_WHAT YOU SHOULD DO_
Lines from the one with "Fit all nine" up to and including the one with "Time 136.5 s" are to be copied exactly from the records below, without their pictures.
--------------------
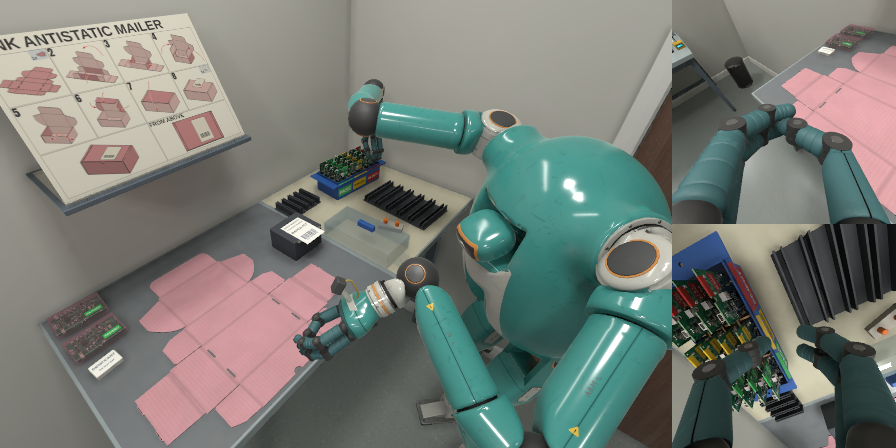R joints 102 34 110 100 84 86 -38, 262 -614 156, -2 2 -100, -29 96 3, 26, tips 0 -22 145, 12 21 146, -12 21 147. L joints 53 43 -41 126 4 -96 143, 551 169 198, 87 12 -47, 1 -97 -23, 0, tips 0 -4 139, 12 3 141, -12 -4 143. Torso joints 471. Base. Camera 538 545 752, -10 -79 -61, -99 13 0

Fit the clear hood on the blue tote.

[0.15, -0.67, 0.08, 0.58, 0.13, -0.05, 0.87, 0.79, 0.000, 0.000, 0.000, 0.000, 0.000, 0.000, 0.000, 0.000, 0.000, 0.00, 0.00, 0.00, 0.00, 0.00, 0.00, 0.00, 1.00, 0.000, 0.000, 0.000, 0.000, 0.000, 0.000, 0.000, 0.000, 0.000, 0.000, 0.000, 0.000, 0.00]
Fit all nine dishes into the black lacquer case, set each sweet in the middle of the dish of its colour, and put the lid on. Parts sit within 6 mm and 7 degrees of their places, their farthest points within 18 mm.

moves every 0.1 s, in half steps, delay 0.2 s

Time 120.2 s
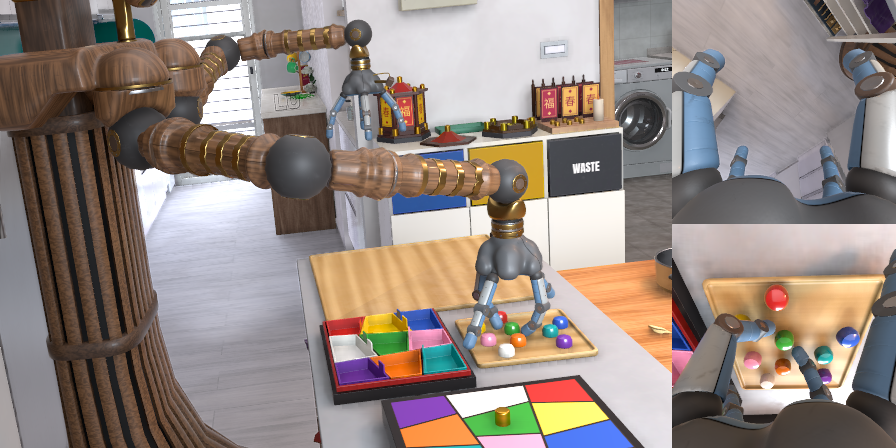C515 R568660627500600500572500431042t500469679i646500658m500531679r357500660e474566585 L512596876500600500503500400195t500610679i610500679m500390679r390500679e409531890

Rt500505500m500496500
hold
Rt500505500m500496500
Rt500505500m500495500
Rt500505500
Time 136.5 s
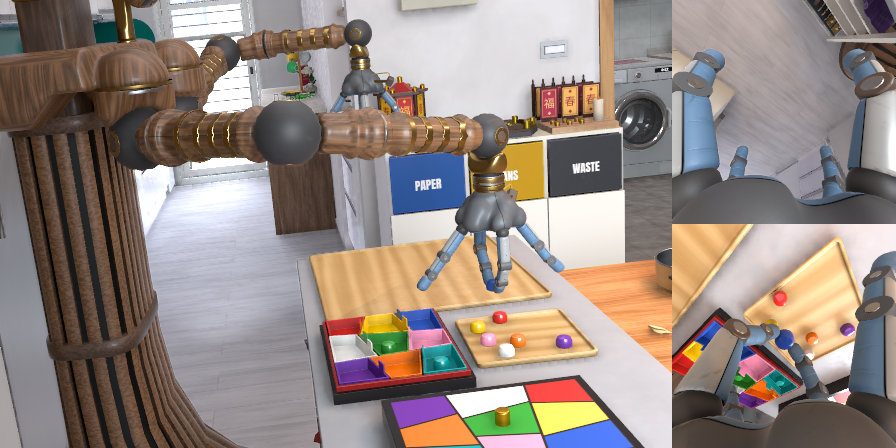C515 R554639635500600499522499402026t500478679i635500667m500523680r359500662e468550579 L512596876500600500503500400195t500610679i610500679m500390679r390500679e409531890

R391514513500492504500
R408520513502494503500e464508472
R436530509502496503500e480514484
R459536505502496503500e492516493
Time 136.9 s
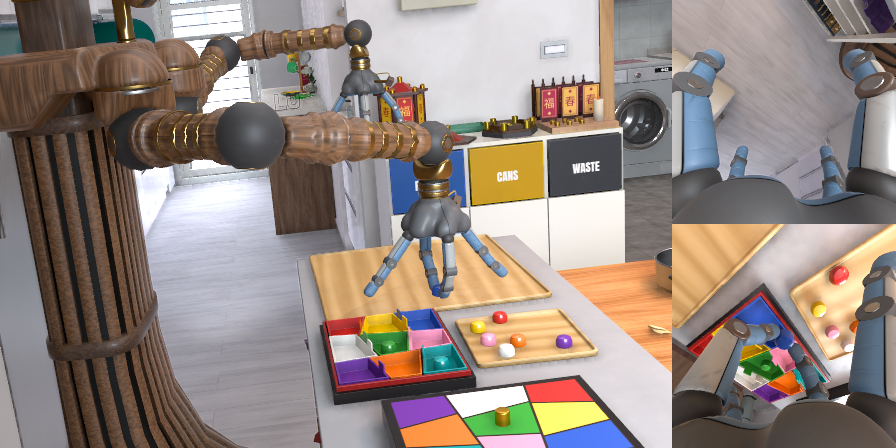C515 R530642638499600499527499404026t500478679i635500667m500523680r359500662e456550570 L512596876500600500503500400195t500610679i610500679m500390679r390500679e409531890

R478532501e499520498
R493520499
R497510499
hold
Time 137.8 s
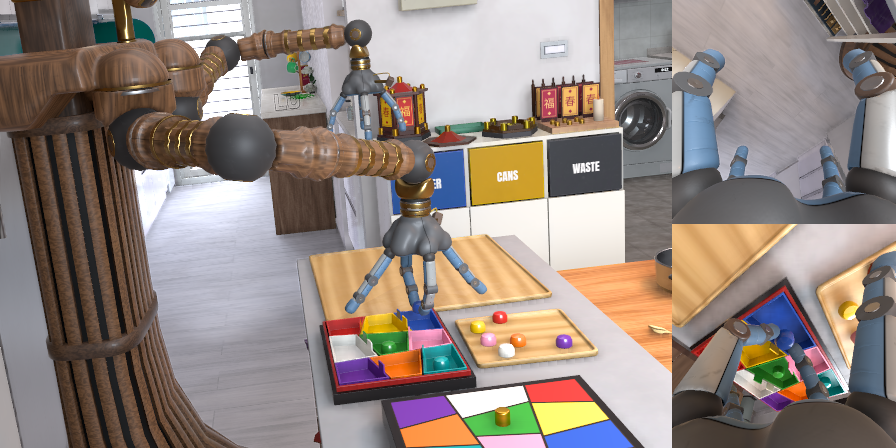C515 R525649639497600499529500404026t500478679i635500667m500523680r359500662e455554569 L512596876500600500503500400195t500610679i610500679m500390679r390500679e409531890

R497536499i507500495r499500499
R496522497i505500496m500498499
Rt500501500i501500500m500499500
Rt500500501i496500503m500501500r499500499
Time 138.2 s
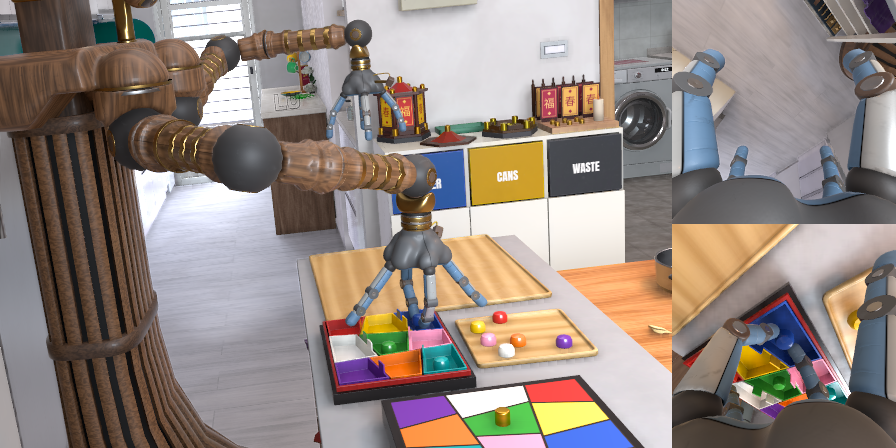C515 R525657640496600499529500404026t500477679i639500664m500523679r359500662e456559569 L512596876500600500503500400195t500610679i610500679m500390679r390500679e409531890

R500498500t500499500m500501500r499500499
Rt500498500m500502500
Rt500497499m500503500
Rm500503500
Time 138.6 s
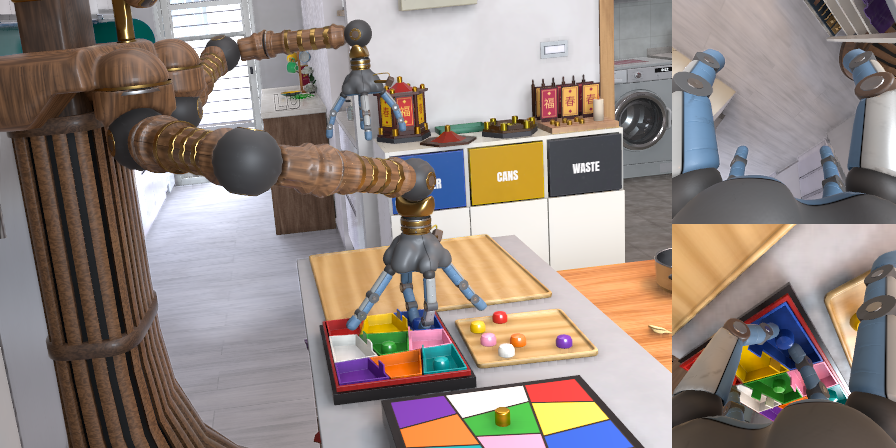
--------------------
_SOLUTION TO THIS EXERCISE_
Fit all nine dishes into the black lacquer case, set each sweet in the middle of the dish of its colour, and put the lid on. Parts sit within 6 mm and 7 degrees of their places, their farthest points within 18 mm.

moves every 0.1 s, in half steps, delay 0.2 s

Time 120.2 s
C515 R568660627500600500572500431042t500469679i646500658m500531679r357500660e474566585 L512596876500600500503500400195t500610679i610500679m500390679r390500679e409531890

Rt500505500m500496500
hold
Rt500505500m500496500
Rt500505500m500495500
Rt500505500
Time 136.5 s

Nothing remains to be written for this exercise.